To get out of the state of anarchy, the first step is to establish a baseline of statistical hygiene, often enforced through an experiment platform. A simple, easy-to-follow heuristic is needed. Traditional hypothesis testing and p-values provide such a heuristic: If p-value < 0.05, report the result; if p-value ≥ 0.05, treat it as noise.
The heuristic's intent is valid, and following it typically improves things —for a while. Albeit crude, it is a reasonable guideline that can help build trust in positive results and reduce false positives. The problem is when the heuristic is mistaken for a commandment and when its recommendations are taken to fallacious extremes.
Fallacy n.1: If the result is statistically significant, it is an exact measurement. Reaching statistical significance does not mean there is no uncertainty left. An effect is stat sig when you can “reject zero.” Just because you are confident it’s not zero does not mean there is no uncertainty left on the effect size. An estimated lift of +5% with confidence interval (+1%, +9%) contains different information from one with (+4%, +6%). Yet, in the cult of stat sig, they are considered the same result: exactly equal to +5%.
Fallacy n.2: If the result is not statistically significant, it is the same as zero. Another incorrect conclusion due to oversimplification. A wide confidence interval that covers 0% (“not stat sig”) does not contain the same information as a tight confidence interval around 0% (also “not stat sig”). For example, an experiment that moves retention with a confidence interval of (-18%, +2%) is not conventionally stat sig but should give pause. Only a tight interval, roughly centered at 0, would provide evidence that the impact is neutral. Yet, in the cult of stat sig, both are considered to be exact 0s.
Some adherents to the cult truly believe in both of these fallacies and will impose their flawed reasoning on others. Others aren’t true believers; they know why the rules are fallacies, but perpetuate them anyways, believing that there is no third way: it’s either the cult or statistical anarchy. This post argues that the cult causes real harm and that a better way is possible.
When planning an experiment analysis, it’s good practice to pair a primary metric (the goal) with one or more guardrail metrics (the checks and balances):
purchases paired with returns for an e-commerce platform
sessions paired with crashes for a mobile app
opens paired with unsubscribes for an email marketing experiment
What all these examples have in common is that the guardrail metric is less sensitive than the primary metric: a larger sample size is required to detect an effect on the guardrail compared to the same effect size on the primary metric.
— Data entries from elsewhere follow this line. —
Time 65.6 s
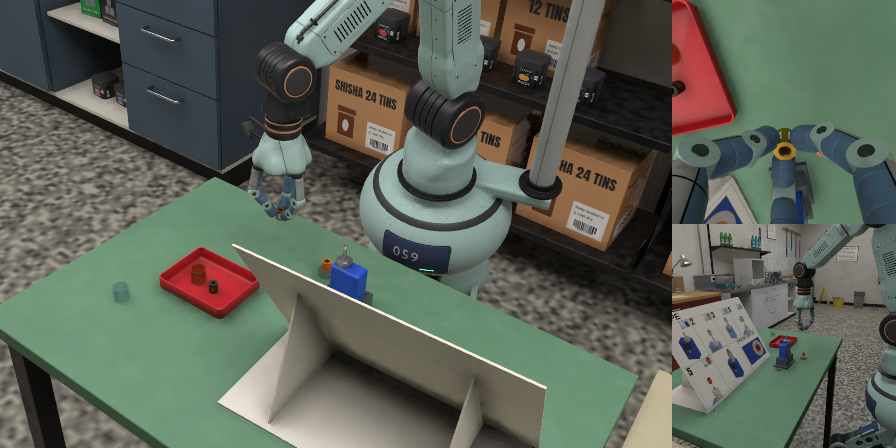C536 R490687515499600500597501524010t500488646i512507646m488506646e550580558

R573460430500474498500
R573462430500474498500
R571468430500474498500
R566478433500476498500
In these examples, the guardrail is less sensitive because changes in rare events – such as returns, crashes, and unsubscribes – are harder to detect than more frequent events (purchases, sessions, opens). In other settings, guardrails are underpowered because they measure longer-term outcomes, such as retention. (In other settings, such as page load time, the guardrail is typically not underpowered relative to the primary metric.)
Power analyses are all too often run by only considering the primary metric when choosing how long to run an experiment. This can result in insufficient power to detect degradation of the guardrails. The guardrail might drop, but the drop will rarely be statistically significant. (Eppo’s sample size calculator makes it easy to perform a power analysis jointly for primary and guardrail metrics, but not everyone has access to such tools.)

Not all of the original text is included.